とりあえず、頂点に色がついていたらそれは残すことにしたけど、edge要素やユーザ定義要素は無視している。必要になれば継ぎ足すのは簡単。それと答え合わせ用にMathematicaのGraphicsComplexオブジェクトを文字列で返すメソッドも作った。これをMathematicaに読み込ませて、もとのplyファイルをImportしたのと較べればデバグになる。
じっさいにやってみたのがこれ。
左がImportでサンプルファイルを読みこんだもの、右がさっき書いたCocoa/Objective-CのオブジェクトがGraphicsComplexを(文字列として)出力したものをMathematicaに読んで表示したもの。これだけみればちゃんとできていそう。
その、読み込み用クラスのヘッダは
@class FGStringEnumerator; @interface FGPlyParser : NSObject { FGStringEnumerator *strEnum; NSMutableDictionary *parsedDic; } - (id)initWithURL:(NSURL *)url error:(NSError **)error; - (NSDictionary *)parseResult; - (NSString *)mathematicaGraphicsComplexFormat;みたいな感じ。本来なら結果を要求されたらファイルを読んで解析する、というふうな書き方をすべきなんだけど、めんどくさいのと実際にはこのクラスのインスタンスを作ったらすぐ解析結果を要求してインスタンスは捨てる、というのが普通だろうから、init...の中で全部やってしまった。良い子はマネをしないように。
また、この下請けクラスとして
@interface FGStringEnumerator : NSObject { NSString *contents; NSArray *lastWords; NSRange enumRange; NSUInteger lineNumber; } - (id)initWithURL:(NSURL *)url error:(NSError **)error; - (NSString *)nextLine; // return nil if eof - (NSString *)wordAtIndex:(NSUInteger)index; - (NSUInteger)numberOfWordsInCurrentLine; - (NSUInteger)currentLineNumber; - (NSString *)headWord; - (NSString *)firstWord; - (NSString *)secondWord; @endみたいなのを作った。これはファイルから読み込んだ文字列を行ごとに分けて、さらにその行にある単語を別々に取り出せるようにした簡単なクラス。こういうのは似たようなのを何度も書いたような気がする。

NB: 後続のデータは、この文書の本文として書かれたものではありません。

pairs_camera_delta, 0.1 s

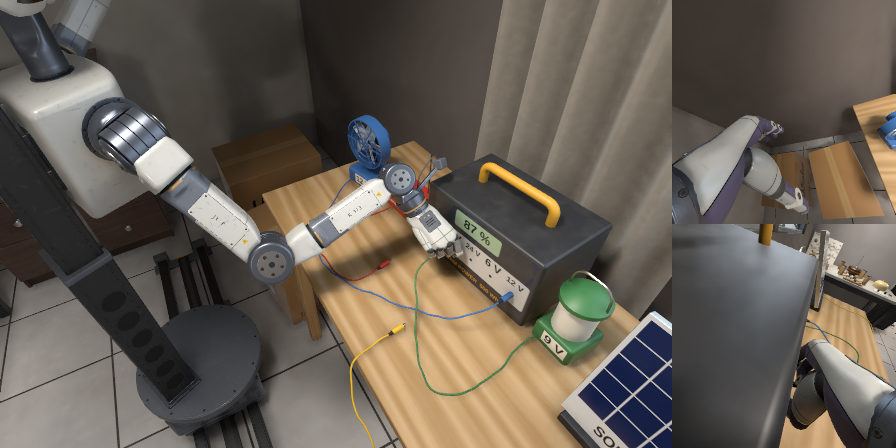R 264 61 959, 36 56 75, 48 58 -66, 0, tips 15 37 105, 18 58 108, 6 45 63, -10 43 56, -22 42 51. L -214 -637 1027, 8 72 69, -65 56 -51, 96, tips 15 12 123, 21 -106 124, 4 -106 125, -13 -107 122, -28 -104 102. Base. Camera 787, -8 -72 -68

これはずっと昔からこのサイトを参考にさせてもらって書いたもの。
ASCIIファイルを読んで解析するというのはよくやることなのに、Cocoa/Objective-Cでトークンにわけるってどうやるんだっけ?ってすぐなってしまう。こういうちょっとしたTipsをすぐ見ることができて、メンテされないまでも消さずに残してくれている、というのは僕のような記憶力の乏しいプログラマにはありがたい。
今回のCocoa/Objective-Cでのplyファイルの読み込みのソースは、ポリゴンレンダラ全体ができたら公開する。